By Patrick Dawson posted 09-26-2015 05:24 PM

  

That might seem like a strange question – especially from someone who gets paid to help companies along their CX Journey. But it’s an important one to ask. Here’s why:

CX Design is different from other customer-facing initiatives. Advertising campaigns come and go. Promotions are short-lived by definition. But Customer Experience has a ‘permanence of impact’ on an organization, its associates, and its customers.

As my good friend Lou Carbone has often said, “You can’t not have an experience.” In other words, your company is presenting a customer experience today, with or without a conscious design. The difference in embarking on a formal CX journey is one of intentionality. If your company is about take the first step, here are 5 questions to consider:

  1. Who’s your customer?
  2. What does Customer Experience comprise?
  3. How do you do Customer Experience design?
  4. Why does Customer Experience matter?
  5. What will it cost and how will you measure success?

Here’s our perspective at Conga:

  1. Who’s your customer…or customers? Is it the end-user of your product? Is it your dealer network or channel? We’re working with an artistic performance company that actually has three customers: its artistic creators, producers who stage performances, and the audience that buys the tickets.
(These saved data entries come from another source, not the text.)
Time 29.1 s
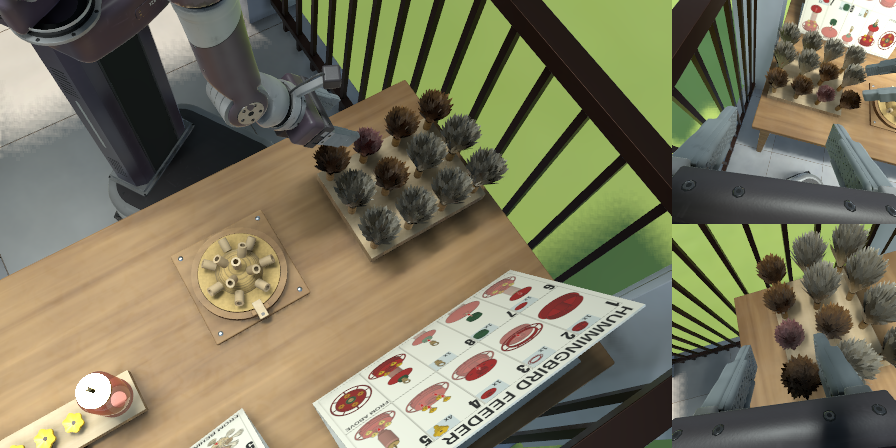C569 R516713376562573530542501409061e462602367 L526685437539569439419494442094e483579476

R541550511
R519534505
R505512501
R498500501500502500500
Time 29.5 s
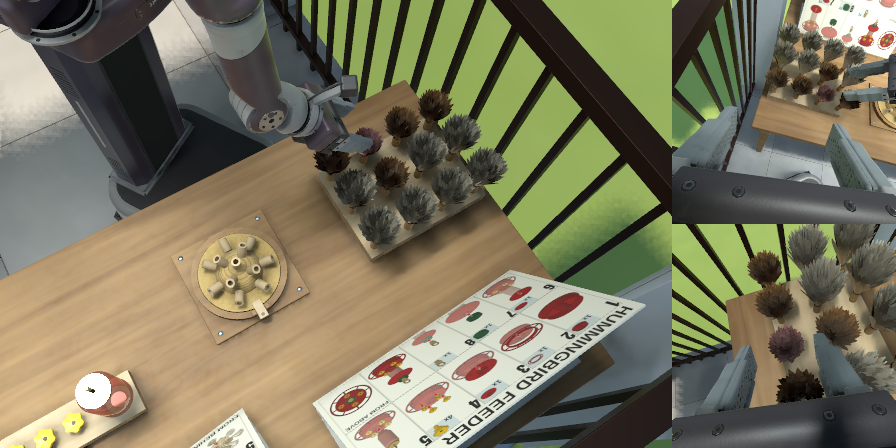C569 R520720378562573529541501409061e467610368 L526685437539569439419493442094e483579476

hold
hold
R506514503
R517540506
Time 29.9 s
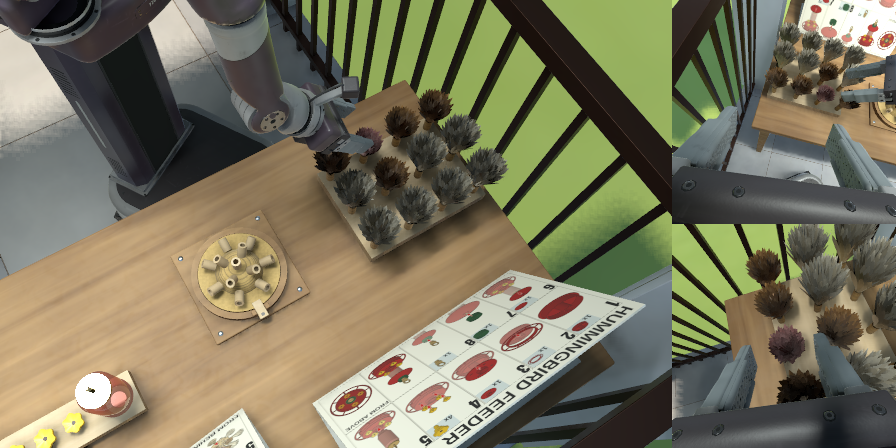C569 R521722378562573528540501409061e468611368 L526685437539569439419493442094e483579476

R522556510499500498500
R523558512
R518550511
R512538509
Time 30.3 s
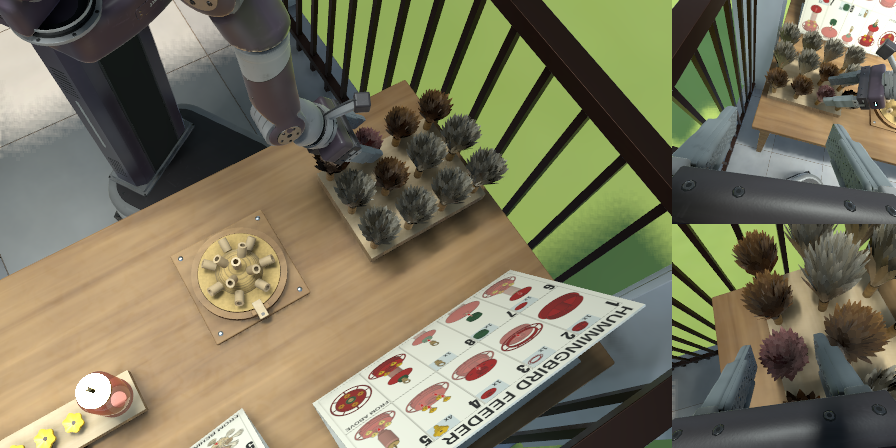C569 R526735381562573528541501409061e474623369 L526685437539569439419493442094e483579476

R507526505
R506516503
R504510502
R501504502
Chances are there’s an accepted definition of the customer in your company today. But take the time to challenge that belief. If you determine that you have multiple customers, then the corollary to that question is for which audience are you designing the customer experience?
  2. What constitutes Customer Experience? In a nutshell, it is the sum of all interactions with your company – from the first time a prospective customer hears your brand name, all throughout their transactions, to the memories embedded in their hearts and minds. ‘Omni-channel’ is the popular term, which means all digital, human, and sensory touches. We use the noun ‘sum’ for a reason – your customers are doing ‘experience math’ throughout their interactions with you: a +5 here, a -2 there… at the end of the day, what did their customer experience add up to?
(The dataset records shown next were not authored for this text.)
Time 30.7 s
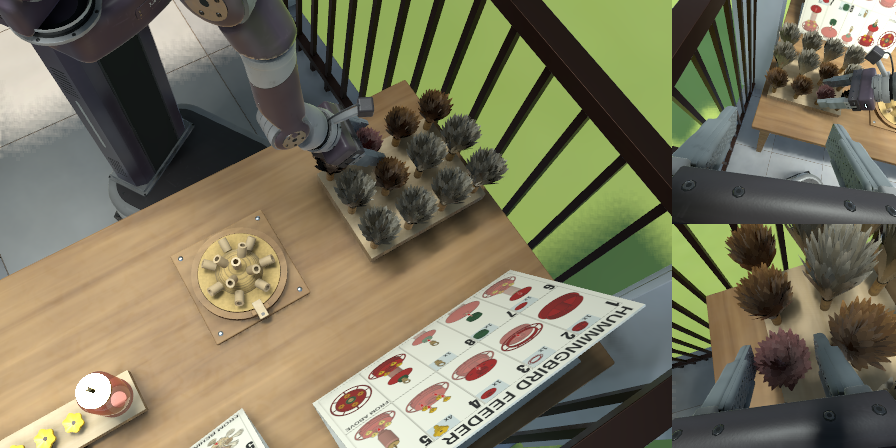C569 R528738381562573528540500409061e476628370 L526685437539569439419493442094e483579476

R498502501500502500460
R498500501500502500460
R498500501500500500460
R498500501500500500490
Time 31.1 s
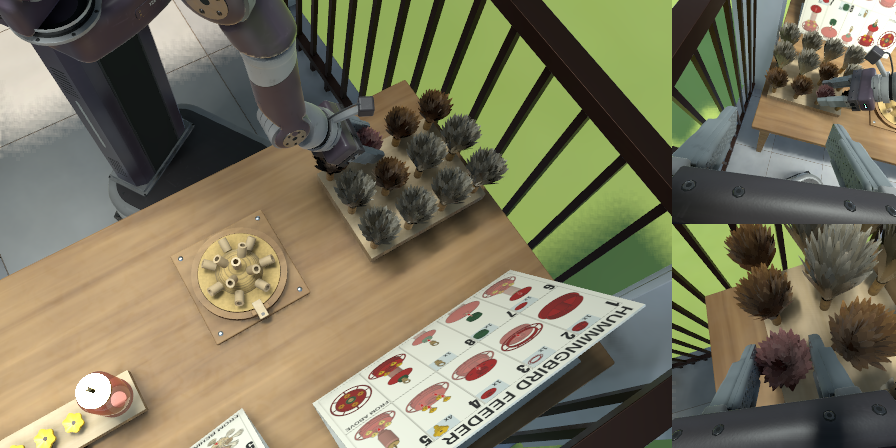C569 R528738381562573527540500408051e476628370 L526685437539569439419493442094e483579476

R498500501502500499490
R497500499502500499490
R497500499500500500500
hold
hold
  3.  What is Customer Experience design? It is a core strategy – not a program, nor a department -- to design all customer interactions so as to fulfill your customers’ emotional and functional wants and needs. It’s about learning how your customers feel (metaphorically) about the category and the role (archetype) they want you to play in their lives. It’s creating the way for your business to deliver their preferred experience day in and day out. It is not process improvement -- though it likely will require improvement to processes. It is not customer satisfaction -- though it likely will impact it. It is not measuring how well you’re doing what you’re doing; rather it’s what you should be doing to create the experience your customer desires. To help, we’ve built a CX Design Map that you can download or order pre-printed for free.

  4. Why does Customer Experience matter? Brands promise something of value to customers. Once customers interact with the brand, that ‘promise’ is replaced -- in their hearts and minds -- with the reality of their experience. For better or worse, the Customer Experience becomes the brand. And that’s the brand your customers either buy or ignore, build up or tear down, stay loyal to or abandon. 
  5. What will it cost and how will you measure success? The buy-in of executive leadership isn’t just a ‘nice to have’ for a successful CX journey. It’s an absolute -- and that buy-in requires a satisfactory answer to this question. The answer is situational, of course, but we believe it should include 2 perspectives. The first is rational and is core to metrics embedded in the company culture (i.e., customer sat, Net Promote Score). The second perspective is emotional – how well the customer experience is aligned with the one your customers desire. Chances are that metric will be new to the organization. Response latency and metaphor elicitation are two techniques we’ve used in assessment. In both cases, be sure that your measurement and timing are aligned and defined. For example, what leading indicators that can be measured during prototyping and launch, compared to lagging indicators that will follow months later. Here’s a link to an excellent piece from Customer Strategist analysis on connecting CX with ROI.

It may seem that these 5 questions will delay the start of CX Journey. They may push the start date back a bit, but they’ll save you a ton of time in the long run and, more importantly, enhance your chances of success.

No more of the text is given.